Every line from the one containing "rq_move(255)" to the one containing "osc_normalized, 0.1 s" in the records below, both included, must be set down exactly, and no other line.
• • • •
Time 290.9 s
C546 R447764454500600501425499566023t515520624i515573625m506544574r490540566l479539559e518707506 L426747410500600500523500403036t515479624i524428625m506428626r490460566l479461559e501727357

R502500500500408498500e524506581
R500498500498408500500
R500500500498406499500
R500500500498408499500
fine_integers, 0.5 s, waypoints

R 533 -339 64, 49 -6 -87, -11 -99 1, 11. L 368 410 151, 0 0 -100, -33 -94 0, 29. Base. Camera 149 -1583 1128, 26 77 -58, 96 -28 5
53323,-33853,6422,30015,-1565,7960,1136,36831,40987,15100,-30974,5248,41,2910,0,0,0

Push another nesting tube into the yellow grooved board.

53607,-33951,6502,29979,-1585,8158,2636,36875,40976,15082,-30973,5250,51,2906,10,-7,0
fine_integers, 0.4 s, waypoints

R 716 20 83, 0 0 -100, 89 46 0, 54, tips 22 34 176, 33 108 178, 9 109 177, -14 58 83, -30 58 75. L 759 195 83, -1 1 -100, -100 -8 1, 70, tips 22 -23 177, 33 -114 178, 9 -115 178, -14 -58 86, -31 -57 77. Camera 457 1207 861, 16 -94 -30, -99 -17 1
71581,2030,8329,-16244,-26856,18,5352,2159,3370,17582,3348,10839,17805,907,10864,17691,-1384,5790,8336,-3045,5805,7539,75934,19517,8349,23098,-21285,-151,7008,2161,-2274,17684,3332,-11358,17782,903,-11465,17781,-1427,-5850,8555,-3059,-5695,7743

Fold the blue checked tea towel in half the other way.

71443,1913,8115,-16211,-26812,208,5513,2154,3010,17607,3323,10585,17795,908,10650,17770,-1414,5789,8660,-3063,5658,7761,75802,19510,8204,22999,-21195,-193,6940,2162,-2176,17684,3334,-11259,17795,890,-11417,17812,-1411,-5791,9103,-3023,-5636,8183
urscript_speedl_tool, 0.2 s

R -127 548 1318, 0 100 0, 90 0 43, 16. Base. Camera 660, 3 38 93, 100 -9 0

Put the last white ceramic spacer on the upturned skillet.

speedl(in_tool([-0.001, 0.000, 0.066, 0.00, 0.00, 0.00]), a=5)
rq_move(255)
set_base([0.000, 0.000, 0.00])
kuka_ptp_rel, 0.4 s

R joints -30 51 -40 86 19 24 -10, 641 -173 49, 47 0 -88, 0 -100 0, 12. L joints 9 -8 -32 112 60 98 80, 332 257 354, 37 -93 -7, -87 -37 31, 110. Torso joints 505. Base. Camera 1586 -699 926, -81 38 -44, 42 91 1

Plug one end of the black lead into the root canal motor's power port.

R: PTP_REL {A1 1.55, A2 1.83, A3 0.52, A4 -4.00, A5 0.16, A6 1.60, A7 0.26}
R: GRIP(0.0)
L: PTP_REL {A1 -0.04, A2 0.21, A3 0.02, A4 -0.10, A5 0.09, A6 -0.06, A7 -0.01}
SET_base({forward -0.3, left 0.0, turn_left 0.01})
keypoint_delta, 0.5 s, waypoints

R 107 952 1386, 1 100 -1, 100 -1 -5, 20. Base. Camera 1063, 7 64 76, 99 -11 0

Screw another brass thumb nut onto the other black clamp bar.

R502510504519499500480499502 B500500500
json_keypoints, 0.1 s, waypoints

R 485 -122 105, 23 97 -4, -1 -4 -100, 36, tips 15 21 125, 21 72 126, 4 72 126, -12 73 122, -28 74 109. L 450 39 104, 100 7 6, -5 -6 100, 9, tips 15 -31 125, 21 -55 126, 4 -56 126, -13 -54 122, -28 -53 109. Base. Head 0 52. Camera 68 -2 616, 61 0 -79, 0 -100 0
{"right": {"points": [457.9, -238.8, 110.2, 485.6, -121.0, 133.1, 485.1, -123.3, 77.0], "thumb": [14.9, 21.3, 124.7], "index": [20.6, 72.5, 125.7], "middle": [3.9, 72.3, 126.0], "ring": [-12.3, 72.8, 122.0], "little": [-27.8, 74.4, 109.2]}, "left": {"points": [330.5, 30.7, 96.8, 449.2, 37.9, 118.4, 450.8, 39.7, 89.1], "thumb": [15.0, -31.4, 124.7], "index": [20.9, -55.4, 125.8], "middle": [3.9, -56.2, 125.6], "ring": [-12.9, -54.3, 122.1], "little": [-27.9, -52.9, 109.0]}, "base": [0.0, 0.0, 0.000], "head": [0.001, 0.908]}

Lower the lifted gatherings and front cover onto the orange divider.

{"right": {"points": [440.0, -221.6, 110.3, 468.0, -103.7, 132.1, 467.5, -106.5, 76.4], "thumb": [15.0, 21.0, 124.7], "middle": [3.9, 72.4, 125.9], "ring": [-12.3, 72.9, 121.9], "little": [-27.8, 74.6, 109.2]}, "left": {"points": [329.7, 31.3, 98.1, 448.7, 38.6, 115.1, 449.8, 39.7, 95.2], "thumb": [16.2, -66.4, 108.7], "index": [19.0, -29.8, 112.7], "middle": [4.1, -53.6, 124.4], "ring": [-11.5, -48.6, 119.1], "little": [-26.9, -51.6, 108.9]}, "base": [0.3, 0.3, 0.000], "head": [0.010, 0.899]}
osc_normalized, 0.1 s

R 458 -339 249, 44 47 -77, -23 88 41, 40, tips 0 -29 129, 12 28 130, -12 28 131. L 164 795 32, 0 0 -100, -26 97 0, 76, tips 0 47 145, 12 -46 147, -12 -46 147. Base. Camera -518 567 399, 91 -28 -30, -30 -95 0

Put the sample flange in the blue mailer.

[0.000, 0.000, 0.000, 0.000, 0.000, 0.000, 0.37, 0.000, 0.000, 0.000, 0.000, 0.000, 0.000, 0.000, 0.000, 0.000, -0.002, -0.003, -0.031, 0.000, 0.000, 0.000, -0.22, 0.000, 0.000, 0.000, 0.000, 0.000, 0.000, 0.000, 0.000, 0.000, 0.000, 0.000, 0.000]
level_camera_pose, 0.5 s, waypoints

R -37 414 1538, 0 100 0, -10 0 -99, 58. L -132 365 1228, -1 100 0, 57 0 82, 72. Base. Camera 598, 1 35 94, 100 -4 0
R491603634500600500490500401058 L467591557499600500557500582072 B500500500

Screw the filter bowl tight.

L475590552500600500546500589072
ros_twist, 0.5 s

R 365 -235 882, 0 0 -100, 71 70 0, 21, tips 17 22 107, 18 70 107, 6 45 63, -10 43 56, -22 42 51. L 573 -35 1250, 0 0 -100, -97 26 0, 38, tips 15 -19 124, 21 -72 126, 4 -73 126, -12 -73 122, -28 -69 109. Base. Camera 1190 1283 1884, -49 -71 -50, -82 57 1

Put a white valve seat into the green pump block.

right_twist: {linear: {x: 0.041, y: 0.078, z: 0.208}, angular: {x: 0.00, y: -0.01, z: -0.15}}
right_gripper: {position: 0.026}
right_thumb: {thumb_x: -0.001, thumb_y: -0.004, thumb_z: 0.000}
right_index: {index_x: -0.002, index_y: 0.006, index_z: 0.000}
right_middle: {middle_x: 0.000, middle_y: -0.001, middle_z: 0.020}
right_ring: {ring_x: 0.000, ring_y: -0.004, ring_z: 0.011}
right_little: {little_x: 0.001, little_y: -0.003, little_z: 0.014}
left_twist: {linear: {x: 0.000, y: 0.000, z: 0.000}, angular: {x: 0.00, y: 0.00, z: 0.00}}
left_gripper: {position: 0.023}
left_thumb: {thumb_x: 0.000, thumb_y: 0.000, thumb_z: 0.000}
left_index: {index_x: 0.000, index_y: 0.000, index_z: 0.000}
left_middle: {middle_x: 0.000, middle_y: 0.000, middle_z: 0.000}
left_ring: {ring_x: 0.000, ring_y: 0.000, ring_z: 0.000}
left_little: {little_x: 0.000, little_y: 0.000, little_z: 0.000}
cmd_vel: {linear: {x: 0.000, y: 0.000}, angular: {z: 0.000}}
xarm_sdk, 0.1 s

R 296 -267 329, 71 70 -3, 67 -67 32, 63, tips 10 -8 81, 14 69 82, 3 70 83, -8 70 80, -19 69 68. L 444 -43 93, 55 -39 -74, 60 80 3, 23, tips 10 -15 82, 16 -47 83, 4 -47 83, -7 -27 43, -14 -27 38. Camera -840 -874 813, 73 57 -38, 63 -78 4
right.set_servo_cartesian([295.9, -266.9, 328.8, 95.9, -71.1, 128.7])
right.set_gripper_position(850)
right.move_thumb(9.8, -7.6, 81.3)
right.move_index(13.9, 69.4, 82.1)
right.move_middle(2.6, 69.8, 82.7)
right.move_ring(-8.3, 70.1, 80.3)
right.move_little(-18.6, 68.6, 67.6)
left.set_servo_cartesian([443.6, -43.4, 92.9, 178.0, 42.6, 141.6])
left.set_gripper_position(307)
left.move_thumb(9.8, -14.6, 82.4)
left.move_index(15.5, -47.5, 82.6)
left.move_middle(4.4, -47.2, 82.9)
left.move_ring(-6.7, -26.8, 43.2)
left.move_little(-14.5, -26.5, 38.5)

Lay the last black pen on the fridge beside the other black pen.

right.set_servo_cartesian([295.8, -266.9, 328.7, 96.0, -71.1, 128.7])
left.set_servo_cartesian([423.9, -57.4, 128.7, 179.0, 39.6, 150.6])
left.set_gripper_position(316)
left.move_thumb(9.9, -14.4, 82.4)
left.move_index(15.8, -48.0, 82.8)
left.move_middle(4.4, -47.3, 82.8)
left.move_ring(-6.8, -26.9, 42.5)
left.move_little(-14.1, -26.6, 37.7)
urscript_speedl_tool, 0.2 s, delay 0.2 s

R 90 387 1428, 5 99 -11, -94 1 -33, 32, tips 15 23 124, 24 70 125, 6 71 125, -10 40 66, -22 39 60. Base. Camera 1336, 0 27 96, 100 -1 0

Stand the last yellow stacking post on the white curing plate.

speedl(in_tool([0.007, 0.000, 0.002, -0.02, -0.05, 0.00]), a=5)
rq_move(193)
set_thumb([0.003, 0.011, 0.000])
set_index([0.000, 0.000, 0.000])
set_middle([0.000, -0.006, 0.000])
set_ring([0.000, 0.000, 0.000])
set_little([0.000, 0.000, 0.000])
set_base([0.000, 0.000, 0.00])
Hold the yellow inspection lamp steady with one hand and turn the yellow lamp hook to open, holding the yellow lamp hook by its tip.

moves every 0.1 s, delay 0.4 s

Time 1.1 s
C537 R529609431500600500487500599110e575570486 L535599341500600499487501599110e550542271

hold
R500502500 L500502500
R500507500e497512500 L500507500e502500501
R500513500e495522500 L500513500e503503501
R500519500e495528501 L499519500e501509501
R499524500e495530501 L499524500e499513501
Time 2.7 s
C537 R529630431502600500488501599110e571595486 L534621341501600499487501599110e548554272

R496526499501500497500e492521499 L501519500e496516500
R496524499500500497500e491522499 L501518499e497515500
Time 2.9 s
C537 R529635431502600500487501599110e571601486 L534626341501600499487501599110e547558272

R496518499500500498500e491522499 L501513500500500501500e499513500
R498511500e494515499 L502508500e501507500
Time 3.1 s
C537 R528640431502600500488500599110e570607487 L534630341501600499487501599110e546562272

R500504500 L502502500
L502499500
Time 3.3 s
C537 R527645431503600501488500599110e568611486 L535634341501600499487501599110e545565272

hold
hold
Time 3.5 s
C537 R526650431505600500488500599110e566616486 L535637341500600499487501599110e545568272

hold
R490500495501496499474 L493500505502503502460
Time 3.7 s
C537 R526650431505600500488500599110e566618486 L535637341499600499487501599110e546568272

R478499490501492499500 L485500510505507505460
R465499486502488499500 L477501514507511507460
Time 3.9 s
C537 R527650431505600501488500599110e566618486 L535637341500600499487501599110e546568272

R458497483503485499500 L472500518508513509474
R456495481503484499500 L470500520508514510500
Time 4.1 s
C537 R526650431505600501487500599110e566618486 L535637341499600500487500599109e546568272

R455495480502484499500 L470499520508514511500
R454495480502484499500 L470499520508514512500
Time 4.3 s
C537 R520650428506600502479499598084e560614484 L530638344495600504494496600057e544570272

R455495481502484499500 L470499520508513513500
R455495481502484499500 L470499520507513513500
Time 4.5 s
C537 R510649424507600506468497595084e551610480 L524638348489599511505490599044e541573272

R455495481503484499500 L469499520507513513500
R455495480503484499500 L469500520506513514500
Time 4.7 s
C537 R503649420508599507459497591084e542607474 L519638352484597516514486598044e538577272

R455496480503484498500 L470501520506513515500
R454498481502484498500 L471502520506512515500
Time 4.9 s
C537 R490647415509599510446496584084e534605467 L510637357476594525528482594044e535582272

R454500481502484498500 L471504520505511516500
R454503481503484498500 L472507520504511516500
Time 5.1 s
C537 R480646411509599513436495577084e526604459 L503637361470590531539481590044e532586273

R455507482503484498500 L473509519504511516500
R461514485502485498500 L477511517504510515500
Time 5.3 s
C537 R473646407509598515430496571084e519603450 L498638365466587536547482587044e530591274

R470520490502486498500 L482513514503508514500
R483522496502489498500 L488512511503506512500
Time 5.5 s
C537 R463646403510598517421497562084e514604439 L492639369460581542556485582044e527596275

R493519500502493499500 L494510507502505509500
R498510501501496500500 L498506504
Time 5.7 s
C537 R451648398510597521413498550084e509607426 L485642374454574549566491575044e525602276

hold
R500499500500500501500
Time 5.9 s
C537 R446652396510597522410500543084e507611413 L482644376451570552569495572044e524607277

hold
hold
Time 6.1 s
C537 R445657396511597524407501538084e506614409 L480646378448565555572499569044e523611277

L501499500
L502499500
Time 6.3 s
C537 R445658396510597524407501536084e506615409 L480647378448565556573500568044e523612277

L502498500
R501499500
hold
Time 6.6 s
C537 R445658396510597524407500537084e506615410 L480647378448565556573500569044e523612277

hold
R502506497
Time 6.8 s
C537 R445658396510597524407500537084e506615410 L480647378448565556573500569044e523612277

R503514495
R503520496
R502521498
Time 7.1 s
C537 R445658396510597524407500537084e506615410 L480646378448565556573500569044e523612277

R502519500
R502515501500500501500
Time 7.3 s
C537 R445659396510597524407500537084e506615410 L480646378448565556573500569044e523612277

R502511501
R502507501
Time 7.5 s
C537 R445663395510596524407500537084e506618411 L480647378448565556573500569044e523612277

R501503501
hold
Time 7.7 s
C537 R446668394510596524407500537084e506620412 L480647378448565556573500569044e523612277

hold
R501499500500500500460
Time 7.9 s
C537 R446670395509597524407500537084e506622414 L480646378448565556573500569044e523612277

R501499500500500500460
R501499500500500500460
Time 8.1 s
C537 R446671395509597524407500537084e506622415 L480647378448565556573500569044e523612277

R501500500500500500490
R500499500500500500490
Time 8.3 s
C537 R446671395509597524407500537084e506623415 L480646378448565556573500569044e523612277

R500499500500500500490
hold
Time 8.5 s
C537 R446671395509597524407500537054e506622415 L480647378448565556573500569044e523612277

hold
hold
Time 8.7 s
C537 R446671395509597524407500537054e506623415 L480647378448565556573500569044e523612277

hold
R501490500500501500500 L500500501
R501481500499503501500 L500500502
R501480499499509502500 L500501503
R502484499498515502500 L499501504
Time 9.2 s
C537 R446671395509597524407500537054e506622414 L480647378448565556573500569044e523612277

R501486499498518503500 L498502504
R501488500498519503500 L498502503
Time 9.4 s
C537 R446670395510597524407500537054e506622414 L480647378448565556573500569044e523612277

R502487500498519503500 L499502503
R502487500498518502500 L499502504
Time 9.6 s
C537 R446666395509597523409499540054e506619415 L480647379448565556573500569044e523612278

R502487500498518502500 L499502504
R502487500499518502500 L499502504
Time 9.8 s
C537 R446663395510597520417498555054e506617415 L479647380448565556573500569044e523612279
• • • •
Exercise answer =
rq_move(255)
set_base([0.000, 0.000, 0.00])
kuka_ptp_rel, 0.4 s

R joints -30 51 -40 86 19 24 -10, 641 -173 49, 47 0 -88, 0 -100 0, 12. L joints 9 -8 -32 112 60 98 80, 332 257 354, 37 -93 -7, -87 -37 31, 110. Torso joints 505. Base. Camera 1586 -699 926, -81 38 -44, 42 91 1

Plug one end of the black lead into the root canal motor's power port.

R: PTP_REL {A1 1.55, A2 1.83, A3 0.52, A4 -4.00, A5 0.16, A6 1.60, A7 0.26}
R: GRIP(0.0)
L: PTP_REL {A1 -0.04, A2 0.21, A3 0.02, A4 -0.10, A5 0.09, A6 -0.06, A7 -0.01}
SET_base({forward -0.3, left 0.0, turn_left 0.01})
keypoint_delta, 0.5 s, waypoints

R 107 952 1386, 1 100 -1, 100 -1 -5, 20. Base. Camera 1063, 7 64 76, 99 -11 0

Screw another brass thumb nut onto the other black clamp bar.

R502510504519499500480499502 B500500500
json_keypoints, 0.1 s, waypoints

R 485 -122 105, 23 97 -4, -1 -4 -100, 36, tips 15 21 125, 21 72 126, 4 72 126, -12 73 122, -28 74 109. L 450 39 104, 100 7 6, -5 -6 100, 9, tips 15 -31 125, 21 -55 126, 4 -56 126, -13 -54 122, -28 -53 109. Base. Head 0 52. Camera 68 -2 616, 61 0 -79, 0 -100 0
{"right": {"points": [457.9, -238.8, 110.2, 485.6, -121.0, 133.1, 485.1, -123.3, 77.0], "thumb": [14.9, 21.3, 124.7], "index": [20.6, 72.5, 125.7], "middle": [3.9, 72.3, 126.0], "ring": [-12.3, 72.8, 122.0], "little": [-27.8, 74.4, 109.2]}, "left": {"points": [330.5, 30.7, 96.8, 449.2, 37.9, 118.4, 450.8, 39.7, 89.1], "thumb": [15.0, -31.4, 124.7], "index": [20.9, -55.4, 125.8], "middle": [3.9, -56.2, 125.6], "ring": [-12.9, -54.3, 122.1], "little": [-27.9, -52.9, 109.0]}, "base": [0.0, 0.0, 0.000], "head": [0.001, 0.908]}

Lower the lifted gatherings and front cover onto the orange divider.

{"right": {"points": [440.0, -221.6, 110.3, 468.0, -103.7, 132.1, 467.5, -106.5, 76.4], "thumb": [15.0, 21.0, 124.7], "middle": [3.9, 72.4, 125.9], "ring": [-12.3, 72.9, 121.9], "little": [-27.8, 74.6, 109.2]}, "left": {"points": [329.7, 31.3, 98.1, 448.7, 38.6, 115.1, 449.8, 39.7, 95.2], "thumb": [16.2, -66.4, 108.7], "index": [19.0, -29.8, 112.7], "middle": [4.1, -53.6, 124.4], "ring": [-11.5, -48.6, 119.1], "little": [-26.9, -51.6, 108.9]}, "base": [0.3, 0.3, 0.000], "head": [0.010, 0.899]}
osc_normalized, 0.1 s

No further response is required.